Computer Science 136 |
Lecture 11: Comparable Objects, Sorting
Date: October 3, 2005
To prove correctness of a procedure like our recursive selection sort, we use a form of proof by mathematical induction:
To show that the recSelSort algorithm given earlier is correct, we will reason by induction on the size of the array (i.e. on lastIndex)
Base: If lastIndex <= 0 then at most one element in elts, and hence sorted - correct.
Induction Hypothesis: Suppose it works if lastIndex < n.
Induction: Show it works if last = n (> 0).
The for loop finds largest element and then swaps it with elts[lastIndex].

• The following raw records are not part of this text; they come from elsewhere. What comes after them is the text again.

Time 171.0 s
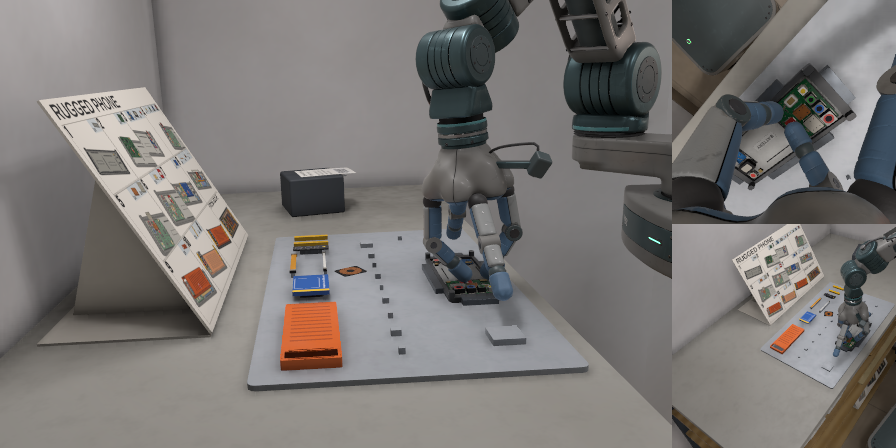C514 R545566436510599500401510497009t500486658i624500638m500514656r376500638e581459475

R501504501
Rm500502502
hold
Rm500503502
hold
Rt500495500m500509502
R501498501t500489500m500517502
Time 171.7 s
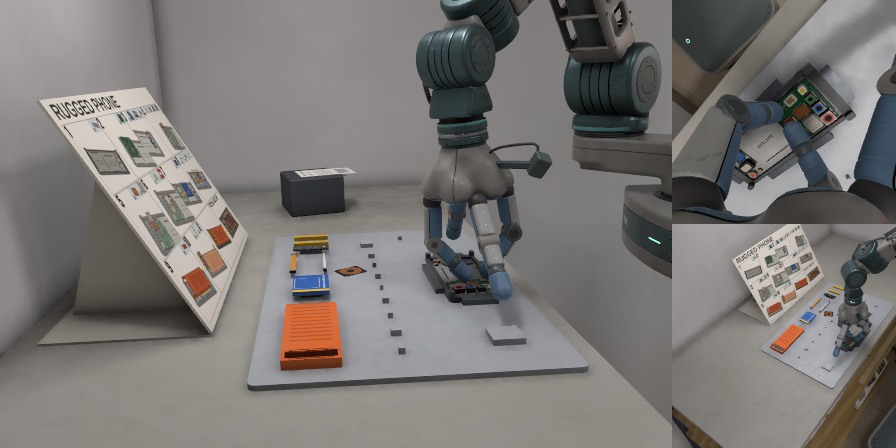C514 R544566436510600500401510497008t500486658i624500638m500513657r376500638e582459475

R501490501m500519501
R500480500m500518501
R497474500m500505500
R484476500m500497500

Thus elts[lastIndex] holds the largest element of list, while others are held in elts[0..lastIndex-1].
Since lastIndex- 1 < lastIndex, know (by induction hypothesis) that recSelSort(lastIndex-1,elts) sorts elts[0..lastIndex-1].
Because elts[0..lastIndex-1] in order and elts[lastIndex] is >= all of them, elts[0..lastIndex] is sorted.
Success.
Claim: recSelSort(n-1,elts) (i.e, on n elements) involves n*(n-1)/2 comparisons of elements of array.

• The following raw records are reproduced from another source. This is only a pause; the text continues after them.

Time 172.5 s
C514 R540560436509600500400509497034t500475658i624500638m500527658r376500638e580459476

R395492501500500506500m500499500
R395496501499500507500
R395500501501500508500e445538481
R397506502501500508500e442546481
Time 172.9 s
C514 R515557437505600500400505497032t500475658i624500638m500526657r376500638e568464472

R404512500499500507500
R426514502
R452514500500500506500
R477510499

Base: n = 0 or 1, 0 comparisons and n*(n-1)/2 = 0.
Induction hypothesis: Suppose recSelSort(k-1,elts) takes k*(k-1)/2 comparisons for all k < n.
Induction step: Show that it's true for n as well.
Look at algorithm: Run algorithm on recSelSort(n-1,elts). Therefore, last = n-1.
Go through for loop "last" = n-1 times, w/ one comparison each time through.
Thus n-1 comparisons. The only other comparisons are in the recursive call: recSelSort(last-1,elts) where last = n-1.
But by induction (since last < n), this takes last*(last-1)/2 = (n-1)*(n-2)/2 comparisons.
Therefore, altogether we have (n-1) + (n-1)*(n-2)/2 = (n-1)*2/2 + (n-1)*(n-2)/2 = (n-1)*(2 + n-2)/2 = (n-1)*n/2 = n(n-1)/2 comparisons.
Finished proof.
Therefore recSelSort takes O(n2) comparisons.